With that said, I do believe social media platforms exist on a spectrum of "mostly benign, maybe even useful" to "mostly harmful" with closed groups/forums well to the benign end, targeted subjects with heavy moderation somewhere to the benign end of the spectrum (HN falls here), and "free for all" well to the "harmful" end (this is where most of Meta lives).
Exactly
Some people fear paedos talking to kids, others fear kids watching bad videos or reading bad comments. They are two vastly different complaints.
One is about communications, the other is a more general concern about content that could extend to and audiovisual form.
Yet another definition is essentially a synonym for tiktok. Or sometimes they mean just twitter.
The UK online safety act leans heavily towards communication (ie comments or DMs, hence Wikipedia being caught up in it)
> assume the common meaning?
Which is? Point me to a defintion
I hope we can reach a point where there's enough research on the negative effects of social media (or more specifically which features of it e.g. scrolling videos) that we can inform people from a young age.
There is more than enough research.
https://thehighwire.com/news/metas-internal-research-proves-...
But nothing's going to change as long as we continue pretending that billionaires hoarding pieces of "special" paper (or numbers in a bank account) are less mentally ill than people hoarding pieces of regular paper (or other things).
You think billionaires are hoarders because the shares they own become worth a lot of money when they build successful companies?
Circular definition. Number go up = "successful".
A non-hoarding economy would look very different, be far more exciting and inventive, and wouldn't be staging an ecological suicide run.
It's like playing cookie clicker except the higher your number goes up the more social status you and power you have.
And like cookie clicker, once you're watching the number going up long term, it's hard for your mind to accept a point at which you have "enough".
>But nothing's going to change as long as we continue pretending that billionaires hoarding pieces of "special" paper (or numbers in a bank account) are less mentally ill than people hoarding pieces of regular paper (or other things).
Wut
We agreed that people have more or less power depending on this silly thing called "dollars", and because we agreed they have power, they have power. It's pretty weird how we did that even though them having so much power is massively detrimental to human civilization.
He's talking about money
It’s not burnout, it’s panic.
The void is coming and everyone knows it.
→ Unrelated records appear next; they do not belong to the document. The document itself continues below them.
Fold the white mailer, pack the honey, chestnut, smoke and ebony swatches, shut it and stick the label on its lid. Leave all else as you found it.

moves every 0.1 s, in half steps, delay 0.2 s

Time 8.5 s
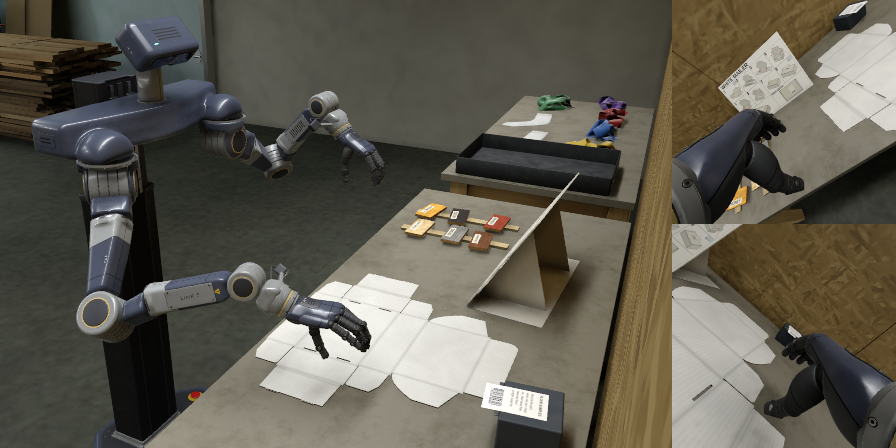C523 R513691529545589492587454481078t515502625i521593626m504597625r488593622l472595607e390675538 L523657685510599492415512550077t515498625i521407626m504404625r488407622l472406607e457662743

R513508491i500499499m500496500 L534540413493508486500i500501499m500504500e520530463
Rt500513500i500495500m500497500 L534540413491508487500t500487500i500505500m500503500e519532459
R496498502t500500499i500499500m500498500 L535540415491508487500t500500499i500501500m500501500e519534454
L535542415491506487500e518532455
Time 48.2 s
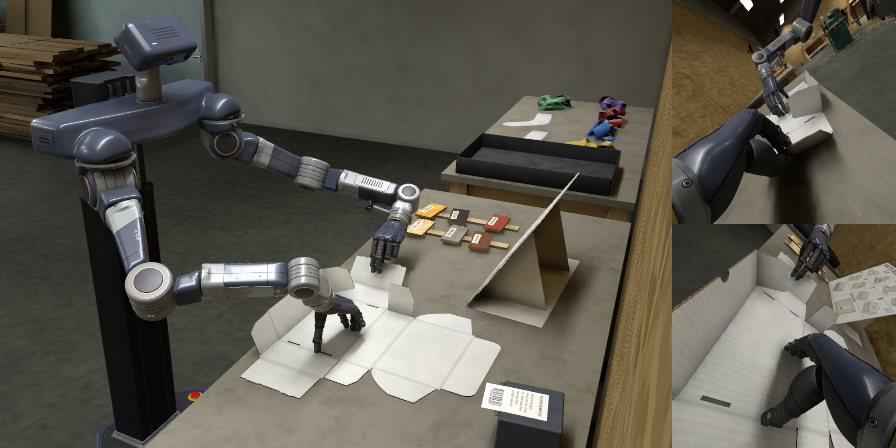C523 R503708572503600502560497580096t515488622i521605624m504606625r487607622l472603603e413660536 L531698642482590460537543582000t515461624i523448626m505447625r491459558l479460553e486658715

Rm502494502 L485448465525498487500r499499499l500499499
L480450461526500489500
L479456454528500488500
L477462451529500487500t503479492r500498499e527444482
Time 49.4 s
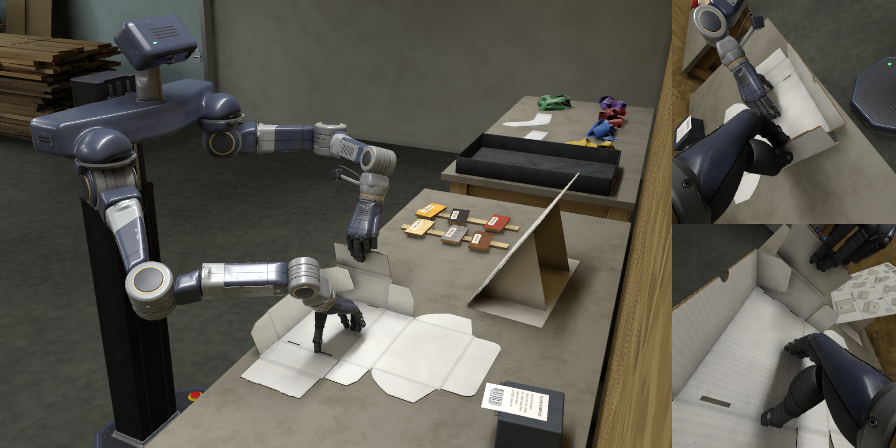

Everything happens "quietly" these days...
> "Political content is pushing users toward the exit"
The culture war is exhausting. The idealist dream of some sort of Athenian public deliberation has been overwritten by ragebait. It's both very effective at meeting social media goals (getting people to spend too much time online arguing with strangers), and political goals (Project 2025; the Hungarian/Russian/American conserviative project CPAC; whatever it is that Musk is doing with X; Cambridge Analytica; and so on).
My facebook seems to have trained itself to never give me "political content".
Still, I open it about once per week to check for events at my favorite saturday evening hang outs, look at some cat photos and close it.
I never had a Facebook account till about 10 years ago when I went to a funeral and found out about relatives who had one and encouraged me to join them there. I did but, today, they might post there three or four times a year to show vacation pictures and that's it. I, too, only look at it once every week or two in case there's an event that happened but that's maybe once a year.
I now realise that incogni and incognet are two different companies.